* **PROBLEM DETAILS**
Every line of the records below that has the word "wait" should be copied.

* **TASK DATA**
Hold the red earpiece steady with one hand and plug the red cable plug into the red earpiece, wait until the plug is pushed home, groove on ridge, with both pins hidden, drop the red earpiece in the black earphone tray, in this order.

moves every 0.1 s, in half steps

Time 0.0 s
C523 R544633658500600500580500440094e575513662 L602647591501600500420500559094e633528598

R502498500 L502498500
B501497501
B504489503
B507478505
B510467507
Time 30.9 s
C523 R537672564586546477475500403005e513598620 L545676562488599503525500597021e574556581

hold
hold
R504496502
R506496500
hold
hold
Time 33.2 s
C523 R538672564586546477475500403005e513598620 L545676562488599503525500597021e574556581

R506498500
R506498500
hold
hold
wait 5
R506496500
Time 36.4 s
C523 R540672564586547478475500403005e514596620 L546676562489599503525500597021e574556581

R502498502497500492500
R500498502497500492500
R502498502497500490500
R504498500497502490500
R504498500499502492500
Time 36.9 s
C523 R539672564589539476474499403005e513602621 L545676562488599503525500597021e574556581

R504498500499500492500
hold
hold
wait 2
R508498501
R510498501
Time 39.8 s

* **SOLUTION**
Hold the red earpiece steady with one hand and plug the red cable plug into the red earpiece, wait until the plug is pushed home, groove on ridge, with both pins hidden, drop the red earpiece in the black earphone tray, in this order.
wait 5
wait 2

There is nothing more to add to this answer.